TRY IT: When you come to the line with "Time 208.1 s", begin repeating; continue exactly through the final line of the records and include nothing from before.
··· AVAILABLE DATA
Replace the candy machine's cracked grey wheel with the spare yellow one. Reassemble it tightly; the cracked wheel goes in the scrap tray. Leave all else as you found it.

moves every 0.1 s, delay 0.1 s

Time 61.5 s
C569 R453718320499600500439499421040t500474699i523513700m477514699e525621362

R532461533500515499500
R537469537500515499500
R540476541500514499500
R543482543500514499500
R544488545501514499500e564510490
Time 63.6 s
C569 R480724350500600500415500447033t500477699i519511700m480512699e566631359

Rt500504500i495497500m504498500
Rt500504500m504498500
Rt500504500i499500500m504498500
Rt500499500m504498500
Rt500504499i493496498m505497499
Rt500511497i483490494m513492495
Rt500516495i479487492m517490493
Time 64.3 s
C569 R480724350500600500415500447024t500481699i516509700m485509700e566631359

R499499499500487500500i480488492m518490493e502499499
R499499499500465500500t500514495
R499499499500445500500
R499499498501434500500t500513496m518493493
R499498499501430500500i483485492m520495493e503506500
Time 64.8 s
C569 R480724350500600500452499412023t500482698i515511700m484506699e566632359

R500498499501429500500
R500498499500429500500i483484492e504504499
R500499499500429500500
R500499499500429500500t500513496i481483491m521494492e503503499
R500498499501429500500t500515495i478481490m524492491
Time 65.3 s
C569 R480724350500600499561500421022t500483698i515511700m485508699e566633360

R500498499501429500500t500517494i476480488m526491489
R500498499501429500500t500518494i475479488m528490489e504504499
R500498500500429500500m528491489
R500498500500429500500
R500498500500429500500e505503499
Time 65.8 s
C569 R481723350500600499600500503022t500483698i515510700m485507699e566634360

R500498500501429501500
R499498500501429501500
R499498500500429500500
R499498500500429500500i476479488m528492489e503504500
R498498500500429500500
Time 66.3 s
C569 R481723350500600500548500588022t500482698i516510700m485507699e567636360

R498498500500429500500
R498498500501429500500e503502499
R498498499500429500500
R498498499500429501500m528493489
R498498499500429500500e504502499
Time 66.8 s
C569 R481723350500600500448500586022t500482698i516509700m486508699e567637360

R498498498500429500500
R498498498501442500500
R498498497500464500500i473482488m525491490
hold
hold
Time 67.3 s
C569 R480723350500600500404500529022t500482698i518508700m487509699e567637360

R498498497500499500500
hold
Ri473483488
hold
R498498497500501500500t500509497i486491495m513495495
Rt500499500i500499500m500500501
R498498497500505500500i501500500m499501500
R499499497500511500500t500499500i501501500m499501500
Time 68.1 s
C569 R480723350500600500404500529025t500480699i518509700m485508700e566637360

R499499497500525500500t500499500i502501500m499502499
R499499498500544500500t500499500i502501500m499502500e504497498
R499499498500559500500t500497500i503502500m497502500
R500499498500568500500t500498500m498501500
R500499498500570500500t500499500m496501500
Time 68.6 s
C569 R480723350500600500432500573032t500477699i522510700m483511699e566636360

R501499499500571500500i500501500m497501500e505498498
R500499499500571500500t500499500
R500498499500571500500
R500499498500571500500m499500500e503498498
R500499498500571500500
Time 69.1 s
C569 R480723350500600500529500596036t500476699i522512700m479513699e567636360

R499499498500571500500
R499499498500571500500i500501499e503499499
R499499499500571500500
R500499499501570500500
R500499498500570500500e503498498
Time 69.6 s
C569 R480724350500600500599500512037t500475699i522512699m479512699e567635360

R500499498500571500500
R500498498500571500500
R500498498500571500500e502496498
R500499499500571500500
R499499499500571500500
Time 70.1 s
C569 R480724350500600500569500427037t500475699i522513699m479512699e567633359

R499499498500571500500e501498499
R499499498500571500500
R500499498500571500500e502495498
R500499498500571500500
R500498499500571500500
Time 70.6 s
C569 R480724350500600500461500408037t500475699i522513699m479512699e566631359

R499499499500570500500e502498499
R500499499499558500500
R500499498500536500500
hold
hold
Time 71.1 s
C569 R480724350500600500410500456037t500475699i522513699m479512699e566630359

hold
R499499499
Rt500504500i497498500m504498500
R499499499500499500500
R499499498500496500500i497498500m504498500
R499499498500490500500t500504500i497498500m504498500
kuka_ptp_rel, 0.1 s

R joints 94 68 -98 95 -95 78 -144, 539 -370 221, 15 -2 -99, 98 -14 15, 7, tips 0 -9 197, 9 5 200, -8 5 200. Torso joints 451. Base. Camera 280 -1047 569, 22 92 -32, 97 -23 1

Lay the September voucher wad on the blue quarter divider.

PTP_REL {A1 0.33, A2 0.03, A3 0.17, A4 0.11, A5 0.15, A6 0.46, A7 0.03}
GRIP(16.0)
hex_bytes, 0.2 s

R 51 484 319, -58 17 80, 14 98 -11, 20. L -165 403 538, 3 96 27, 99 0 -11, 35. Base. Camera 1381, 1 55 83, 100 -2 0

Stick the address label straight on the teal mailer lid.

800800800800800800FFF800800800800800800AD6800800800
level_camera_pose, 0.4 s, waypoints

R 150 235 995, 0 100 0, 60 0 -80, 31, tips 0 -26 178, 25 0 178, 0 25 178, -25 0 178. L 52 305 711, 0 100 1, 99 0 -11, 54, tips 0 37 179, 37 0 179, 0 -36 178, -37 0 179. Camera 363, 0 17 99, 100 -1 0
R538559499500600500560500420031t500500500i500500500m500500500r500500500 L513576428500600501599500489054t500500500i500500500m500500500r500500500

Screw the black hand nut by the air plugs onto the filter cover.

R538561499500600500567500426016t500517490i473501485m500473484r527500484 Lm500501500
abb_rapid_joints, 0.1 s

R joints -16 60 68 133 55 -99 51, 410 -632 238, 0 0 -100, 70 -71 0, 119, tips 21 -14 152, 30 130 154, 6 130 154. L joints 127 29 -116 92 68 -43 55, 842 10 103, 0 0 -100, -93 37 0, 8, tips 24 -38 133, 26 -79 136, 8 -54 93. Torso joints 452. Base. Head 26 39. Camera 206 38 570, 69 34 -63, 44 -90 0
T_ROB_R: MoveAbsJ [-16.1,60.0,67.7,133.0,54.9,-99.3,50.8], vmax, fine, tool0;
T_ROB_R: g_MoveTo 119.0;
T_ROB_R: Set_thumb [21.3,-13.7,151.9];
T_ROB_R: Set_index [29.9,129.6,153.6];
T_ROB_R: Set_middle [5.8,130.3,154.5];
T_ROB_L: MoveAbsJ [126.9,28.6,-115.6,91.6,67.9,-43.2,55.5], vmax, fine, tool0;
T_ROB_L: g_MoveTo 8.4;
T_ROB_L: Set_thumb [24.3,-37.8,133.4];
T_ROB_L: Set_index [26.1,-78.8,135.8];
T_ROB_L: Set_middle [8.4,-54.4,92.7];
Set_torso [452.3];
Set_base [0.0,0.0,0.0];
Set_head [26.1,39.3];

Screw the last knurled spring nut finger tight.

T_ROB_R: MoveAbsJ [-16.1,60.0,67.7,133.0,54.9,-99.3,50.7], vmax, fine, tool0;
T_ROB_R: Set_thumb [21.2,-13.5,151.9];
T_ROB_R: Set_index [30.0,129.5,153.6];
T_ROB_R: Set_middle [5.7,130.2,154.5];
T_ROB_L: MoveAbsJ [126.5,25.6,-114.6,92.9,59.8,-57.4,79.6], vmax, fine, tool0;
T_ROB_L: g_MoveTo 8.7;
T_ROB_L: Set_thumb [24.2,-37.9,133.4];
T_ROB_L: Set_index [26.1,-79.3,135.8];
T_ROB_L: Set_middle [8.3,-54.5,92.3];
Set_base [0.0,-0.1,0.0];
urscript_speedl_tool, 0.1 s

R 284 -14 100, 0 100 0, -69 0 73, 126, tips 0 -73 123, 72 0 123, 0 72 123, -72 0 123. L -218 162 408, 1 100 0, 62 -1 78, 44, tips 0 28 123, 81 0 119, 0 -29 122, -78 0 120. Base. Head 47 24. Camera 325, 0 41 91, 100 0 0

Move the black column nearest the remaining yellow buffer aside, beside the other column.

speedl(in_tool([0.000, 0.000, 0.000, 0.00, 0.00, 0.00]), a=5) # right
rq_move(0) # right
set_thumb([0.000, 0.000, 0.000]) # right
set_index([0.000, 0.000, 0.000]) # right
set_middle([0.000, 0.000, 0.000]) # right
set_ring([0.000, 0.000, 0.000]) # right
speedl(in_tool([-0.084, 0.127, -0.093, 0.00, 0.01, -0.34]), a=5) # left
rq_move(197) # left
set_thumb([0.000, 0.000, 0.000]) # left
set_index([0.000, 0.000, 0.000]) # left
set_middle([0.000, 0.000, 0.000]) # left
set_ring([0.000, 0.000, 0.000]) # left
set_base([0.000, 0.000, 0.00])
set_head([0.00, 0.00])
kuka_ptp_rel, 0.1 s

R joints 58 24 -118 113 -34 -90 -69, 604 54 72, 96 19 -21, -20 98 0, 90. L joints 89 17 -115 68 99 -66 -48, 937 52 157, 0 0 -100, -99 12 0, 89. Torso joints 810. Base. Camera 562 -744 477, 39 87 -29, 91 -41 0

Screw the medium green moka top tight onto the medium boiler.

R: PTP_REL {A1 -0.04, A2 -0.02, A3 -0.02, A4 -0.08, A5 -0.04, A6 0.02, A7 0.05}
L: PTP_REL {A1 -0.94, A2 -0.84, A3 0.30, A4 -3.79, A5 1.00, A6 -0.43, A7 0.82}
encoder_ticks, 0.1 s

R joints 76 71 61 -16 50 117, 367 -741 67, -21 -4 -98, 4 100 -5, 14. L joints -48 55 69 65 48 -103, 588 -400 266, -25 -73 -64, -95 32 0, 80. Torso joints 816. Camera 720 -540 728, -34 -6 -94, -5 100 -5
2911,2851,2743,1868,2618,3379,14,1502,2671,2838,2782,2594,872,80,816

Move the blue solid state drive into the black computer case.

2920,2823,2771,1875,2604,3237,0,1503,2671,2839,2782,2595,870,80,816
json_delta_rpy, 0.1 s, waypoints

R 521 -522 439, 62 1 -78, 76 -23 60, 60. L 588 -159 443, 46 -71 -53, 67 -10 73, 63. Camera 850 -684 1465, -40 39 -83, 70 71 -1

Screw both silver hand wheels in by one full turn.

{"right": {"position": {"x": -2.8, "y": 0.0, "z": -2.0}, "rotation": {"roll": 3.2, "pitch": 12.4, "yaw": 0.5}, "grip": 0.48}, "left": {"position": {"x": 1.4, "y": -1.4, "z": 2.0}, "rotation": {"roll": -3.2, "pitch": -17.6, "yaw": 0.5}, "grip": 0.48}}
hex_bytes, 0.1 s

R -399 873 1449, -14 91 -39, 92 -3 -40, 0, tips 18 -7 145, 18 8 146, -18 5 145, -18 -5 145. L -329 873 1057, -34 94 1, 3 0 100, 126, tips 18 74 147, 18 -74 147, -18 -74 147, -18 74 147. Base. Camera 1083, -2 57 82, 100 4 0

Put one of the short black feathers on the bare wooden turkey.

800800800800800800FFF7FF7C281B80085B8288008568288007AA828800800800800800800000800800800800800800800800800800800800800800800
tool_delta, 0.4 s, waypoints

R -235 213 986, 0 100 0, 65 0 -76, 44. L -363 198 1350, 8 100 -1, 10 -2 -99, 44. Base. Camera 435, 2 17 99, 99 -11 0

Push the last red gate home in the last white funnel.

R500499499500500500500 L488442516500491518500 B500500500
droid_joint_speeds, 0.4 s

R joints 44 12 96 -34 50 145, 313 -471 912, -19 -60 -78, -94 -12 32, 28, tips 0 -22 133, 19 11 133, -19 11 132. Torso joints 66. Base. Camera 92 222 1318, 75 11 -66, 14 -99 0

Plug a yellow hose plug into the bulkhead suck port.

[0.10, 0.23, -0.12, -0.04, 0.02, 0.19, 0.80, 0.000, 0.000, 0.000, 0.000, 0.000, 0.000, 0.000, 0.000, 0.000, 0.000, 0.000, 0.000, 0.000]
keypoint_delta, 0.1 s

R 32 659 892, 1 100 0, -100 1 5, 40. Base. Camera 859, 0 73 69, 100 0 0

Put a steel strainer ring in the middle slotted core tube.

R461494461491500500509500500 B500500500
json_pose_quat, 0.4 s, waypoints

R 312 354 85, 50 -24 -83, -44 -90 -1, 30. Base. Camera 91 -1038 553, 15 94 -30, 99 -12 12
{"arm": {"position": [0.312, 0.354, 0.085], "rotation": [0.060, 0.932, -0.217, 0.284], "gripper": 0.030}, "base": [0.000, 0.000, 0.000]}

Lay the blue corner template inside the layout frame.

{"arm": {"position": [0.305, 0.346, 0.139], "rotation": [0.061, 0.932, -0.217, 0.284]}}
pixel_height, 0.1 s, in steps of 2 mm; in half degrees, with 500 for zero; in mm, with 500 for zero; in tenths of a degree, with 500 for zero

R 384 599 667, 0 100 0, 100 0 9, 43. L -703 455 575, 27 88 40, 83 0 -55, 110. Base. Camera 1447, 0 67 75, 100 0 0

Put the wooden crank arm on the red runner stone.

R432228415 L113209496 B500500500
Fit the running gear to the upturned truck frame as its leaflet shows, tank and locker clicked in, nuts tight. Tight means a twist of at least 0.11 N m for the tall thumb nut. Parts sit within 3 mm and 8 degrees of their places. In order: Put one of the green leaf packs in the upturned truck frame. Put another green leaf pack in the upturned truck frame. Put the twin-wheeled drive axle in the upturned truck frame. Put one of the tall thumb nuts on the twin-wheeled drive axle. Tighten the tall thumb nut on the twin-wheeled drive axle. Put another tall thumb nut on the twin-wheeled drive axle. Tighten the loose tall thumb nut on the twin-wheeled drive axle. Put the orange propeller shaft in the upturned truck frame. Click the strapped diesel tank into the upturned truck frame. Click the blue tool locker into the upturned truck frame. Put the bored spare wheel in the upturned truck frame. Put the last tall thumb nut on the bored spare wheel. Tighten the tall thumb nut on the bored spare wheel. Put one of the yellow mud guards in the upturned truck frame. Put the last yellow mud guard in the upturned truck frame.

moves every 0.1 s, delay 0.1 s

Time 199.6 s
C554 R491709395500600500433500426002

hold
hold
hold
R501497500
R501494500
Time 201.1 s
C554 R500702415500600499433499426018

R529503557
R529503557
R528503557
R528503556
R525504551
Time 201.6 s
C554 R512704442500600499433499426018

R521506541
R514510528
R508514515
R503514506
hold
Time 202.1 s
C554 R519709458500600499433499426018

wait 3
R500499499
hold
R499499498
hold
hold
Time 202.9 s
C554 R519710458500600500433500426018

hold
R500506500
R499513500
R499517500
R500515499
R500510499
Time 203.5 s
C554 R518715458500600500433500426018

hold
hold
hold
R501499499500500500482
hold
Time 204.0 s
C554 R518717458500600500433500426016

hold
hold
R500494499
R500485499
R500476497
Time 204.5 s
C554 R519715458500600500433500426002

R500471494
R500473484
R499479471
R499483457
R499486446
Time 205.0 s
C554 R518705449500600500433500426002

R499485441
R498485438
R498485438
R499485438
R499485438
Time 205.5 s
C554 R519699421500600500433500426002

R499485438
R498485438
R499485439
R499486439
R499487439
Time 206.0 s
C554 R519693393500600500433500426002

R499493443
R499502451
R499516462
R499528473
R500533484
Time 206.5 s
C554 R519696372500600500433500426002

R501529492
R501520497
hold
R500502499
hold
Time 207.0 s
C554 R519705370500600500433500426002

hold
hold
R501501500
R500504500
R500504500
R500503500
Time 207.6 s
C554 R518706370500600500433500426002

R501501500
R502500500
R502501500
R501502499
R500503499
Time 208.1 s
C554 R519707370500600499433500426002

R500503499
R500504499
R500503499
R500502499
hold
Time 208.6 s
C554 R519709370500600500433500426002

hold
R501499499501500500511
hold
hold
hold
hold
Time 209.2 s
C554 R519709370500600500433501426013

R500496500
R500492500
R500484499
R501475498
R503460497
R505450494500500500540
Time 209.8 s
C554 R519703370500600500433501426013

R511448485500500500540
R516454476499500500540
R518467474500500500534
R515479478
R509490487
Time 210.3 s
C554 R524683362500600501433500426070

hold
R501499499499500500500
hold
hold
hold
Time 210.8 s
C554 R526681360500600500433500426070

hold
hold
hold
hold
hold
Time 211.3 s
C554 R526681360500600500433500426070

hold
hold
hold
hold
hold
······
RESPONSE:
Time 208.1 s
C554 R519707370500600499433500426002

R500503499
R500504499
R500503499
R500502499
hold
Time 208.6 s
C554 R519709370500600500433500426002

hold
R501499499501500500511
hold
hold
hold
hold
Time 209.2 s
C554 R519709370500600500433501426013

R500496500
R500492500
R500484499
R501475498
R503460497
R505450494500500500540
Time 209.8 s
C554 R519703370500600500433501426013

R511448485500500500540
R516454476499500500540
R518467474500500500534
R515479478
R509490487
Time 210.3 s
C554 R524683362500600501433500426070

hold
R501499499499500500500
hold
hold
hold
Time 210.8 s
C554 R526681360500600500433500426070

hold
hold
hold
hold
hold
Time 211.3 s
C554 R526681360500600500433500426070

hold
hold
hold
hold
hold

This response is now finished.